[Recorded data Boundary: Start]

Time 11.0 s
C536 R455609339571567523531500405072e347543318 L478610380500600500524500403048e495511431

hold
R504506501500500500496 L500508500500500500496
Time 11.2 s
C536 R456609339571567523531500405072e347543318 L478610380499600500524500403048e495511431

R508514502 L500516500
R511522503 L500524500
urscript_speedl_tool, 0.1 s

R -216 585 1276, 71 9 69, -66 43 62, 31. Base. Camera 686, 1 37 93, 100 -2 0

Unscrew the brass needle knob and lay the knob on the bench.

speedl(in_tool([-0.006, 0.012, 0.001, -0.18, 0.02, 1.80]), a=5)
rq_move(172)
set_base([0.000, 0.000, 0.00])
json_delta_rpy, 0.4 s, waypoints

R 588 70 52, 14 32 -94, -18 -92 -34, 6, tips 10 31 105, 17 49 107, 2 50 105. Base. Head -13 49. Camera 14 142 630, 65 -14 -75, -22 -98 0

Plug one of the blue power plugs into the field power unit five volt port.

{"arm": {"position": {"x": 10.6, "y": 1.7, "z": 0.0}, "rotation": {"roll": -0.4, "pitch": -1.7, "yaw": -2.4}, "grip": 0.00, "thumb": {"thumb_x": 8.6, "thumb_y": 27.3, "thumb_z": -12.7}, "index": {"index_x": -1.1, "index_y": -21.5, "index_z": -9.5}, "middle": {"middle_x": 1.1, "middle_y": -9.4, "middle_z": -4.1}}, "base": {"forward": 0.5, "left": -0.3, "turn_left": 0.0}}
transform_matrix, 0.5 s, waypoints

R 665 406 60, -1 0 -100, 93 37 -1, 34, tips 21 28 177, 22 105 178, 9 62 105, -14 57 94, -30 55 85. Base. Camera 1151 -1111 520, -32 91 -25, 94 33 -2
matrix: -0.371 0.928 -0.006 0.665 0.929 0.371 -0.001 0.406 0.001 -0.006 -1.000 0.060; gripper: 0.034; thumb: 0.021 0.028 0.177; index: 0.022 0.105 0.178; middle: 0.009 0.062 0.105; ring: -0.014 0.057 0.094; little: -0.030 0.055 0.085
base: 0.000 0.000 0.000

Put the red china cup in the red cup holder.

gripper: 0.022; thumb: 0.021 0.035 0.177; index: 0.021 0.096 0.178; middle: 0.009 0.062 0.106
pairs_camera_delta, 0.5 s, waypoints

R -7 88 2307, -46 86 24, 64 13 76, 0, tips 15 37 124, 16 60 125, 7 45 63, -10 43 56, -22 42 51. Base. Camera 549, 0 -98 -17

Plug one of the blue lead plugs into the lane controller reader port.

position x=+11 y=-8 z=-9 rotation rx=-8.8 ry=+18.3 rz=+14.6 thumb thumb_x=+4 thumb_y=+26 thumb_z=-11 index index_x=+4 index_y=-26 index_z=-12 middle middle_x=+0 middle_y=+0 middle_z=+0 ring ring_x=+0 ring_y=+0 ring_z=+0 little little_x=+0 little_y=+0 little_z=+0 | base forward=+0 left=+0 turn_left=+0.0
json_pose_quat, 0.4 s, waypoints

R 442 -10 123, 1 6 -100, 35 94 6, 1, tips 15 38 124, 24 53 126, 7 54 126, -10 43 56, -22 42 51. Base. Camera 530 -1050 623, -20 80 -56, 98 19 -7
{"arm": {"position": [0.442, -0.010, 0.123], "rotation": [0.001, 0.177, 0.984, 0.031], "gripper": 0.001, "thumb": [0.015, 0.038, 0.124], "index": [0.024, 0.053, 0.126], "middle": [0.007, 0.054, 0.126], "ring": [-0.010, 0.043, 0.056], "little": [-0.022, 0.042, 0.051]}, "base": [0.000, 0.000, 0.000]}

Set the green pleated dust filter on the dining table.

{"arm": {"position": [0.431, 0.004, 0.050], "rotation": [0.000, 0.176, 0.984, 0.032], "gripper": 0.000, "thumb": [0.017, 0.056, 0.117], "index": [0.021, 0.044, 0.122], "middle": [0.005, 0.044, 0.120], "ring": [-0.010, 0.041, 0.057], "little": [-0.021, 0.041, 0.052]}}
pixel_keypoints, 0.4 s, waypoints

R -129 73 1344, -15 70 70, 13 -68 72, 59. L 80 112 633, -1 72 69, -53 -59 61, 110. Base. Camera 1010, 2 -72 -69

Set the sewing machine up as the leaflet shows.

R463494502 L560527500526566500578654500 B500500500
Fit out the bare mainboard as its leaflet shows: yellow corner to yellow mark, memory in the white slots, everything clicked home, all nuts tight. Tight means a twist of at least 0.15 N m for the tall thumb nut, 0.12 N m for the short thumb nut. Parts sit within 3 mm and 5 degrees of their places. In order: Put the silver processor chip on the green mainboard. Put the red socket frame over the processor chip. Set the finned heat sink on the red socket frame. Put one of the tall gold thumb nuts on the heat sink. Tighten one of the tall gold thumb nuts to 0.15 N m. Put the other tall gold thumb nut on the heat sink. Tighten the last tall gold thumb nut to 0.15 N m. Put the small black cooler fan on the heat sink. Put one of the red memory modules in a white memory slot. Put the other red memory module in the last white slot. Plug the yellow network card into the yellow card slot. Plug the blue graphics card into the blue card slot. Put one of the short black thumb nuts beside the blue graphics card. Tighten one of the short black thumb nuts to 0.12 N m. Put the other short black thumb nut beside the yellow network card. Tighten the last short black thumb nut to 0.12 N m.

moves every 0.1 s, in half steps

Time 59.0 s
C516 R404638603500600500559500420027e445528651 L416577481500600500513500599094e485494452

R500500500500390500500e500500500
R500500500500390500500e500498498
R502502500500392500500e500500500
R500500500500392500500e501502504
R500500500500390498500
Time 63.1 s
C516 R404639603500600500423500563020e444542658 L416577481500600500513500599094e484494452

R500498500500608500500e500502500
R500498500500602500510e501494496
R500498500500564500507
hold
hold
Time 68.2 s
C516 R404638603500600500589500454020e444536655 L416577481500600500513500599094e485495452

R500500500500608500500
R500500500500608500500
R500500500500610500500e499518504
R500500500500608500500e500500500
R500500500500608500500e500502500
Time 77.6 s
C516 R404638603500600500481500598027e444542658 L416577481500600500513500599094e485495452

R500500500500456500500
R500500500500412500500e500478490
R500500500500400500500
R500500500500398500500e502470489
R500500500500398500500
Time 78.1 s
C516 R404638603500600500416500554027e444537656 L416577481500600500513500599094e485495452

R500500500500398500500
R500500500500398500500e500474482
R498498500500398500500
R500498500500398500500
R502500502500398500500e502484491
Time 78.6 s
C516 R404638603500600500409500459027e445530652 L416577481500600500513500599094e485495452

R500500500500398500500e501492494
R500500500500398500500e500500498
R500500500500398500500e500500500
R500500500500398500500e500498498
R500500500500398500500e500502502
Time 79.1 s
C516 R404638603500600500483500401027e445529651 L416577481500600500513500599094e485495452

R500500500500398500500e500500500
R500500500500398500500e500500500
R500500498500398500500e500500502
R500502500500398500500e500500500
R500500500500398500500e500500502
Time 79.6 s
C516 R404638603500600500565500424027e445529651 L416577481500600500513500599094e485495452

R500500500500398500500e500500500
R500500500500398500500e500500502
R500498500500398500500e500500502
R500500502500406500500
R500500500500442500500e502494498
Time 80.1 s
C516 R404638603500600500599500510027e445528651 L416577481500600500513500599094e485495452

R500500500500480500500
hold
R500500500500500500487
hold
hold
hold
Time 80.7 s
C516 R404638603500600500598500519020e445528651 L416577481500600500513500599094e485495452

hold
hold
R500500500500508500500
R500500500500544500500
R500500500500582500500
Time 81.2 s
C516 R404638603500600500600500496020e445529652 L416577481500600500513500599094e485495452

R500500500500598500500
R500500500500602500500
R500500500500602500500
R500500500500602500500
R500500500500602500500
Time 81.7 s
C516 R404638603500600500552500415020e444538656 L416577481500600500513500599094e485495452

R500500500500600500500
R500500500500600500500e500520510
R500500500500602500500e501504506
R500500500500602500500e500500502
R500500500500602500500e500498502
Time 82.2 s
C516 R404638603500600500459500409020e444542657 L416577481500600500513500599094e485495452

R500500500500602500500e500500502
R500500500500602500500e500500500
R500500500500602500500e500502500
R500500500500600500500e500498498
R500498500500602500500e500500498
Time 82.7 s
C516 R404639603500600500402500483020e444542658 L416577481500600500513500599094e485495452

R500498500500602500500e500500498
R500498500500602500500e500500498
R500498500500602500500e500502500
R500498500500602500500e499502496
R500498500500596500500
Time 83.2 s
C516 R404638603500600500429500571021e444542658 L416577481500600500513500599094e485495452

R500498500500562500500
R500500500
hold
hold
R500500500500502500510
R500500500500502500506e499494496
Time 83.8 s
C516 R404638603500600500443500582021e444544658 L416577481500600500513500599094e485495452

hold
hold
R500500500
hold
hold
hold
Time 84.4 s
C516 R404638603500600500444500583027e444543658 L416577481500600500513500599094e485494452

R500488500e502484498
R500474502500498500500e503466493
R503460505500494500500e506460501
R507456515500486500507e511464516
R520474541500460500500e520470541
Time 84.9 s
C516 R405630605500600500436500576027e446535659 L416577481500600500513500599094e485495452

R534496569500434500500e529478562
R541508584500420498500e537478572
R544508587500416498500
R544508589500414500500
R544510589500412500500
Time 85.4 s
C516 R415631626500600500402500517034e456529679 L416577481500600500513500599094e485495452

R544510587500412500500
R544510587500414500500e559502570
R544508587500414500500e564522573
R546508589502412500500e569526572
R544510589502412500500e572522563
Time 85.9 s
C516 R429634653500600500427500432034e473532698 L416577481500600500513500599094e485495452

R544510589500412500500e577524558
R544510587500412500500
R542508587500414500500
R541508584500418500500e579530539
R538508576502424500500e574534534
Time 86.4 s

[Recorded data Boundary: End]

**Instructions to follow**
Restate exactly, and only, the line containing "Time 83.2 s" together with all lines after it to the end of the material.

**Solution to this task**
Time 83.2 s
C516 R404638603500600500429500571021e444542658 L416577481500600500513500599094e485495452

R500498500500562500500
R500500500
hold
hold
R500500500500502500510
R500500500500502500506e499494496
Time 83.8 s
C516 R404638603500600500443500582021e444544658 L416577481500600500513500599094e485495452

hold
hold
R500500500
hold
hold
hold
Time 84.4 s
C516 R404638603500600500444500583027e444543658 L416577481500600500513500599094e485494452

R500488500e502484498
R500474502500498500500e503466493
R503460505500494500500e506460501
R507456515500486500507e511464516
R520474541500460500500e520470541
Time 84.9 s
C516 R405630605500600500436500576027e446535659 L416577481500600500513500599094e485495452

R534496569500434500500e529478562
R541508584500420498500e537478572
R544508587500416498500
R544508589500414500500
R544510589500412500500
Time 85.4 s
C516 R415631626500600500402500517034e456529679 L416577481500600500513500599094e485495452

R544510587500412500500
R544510587500414500500e559502570
R544508587500414500500e564522573
R546508589502412500500e569526572
R544510589502412500500e572522563
Time 85.9 s
C516 R429634653500600500427500432034e473532698 L416577481500600500513500599094e485495452

R544510589500412500500e577524558
R544510587500412500500
R542508587500414500500
R541508584500418500500e579530539
R538508576502424500500e574534534
Time 86.4 s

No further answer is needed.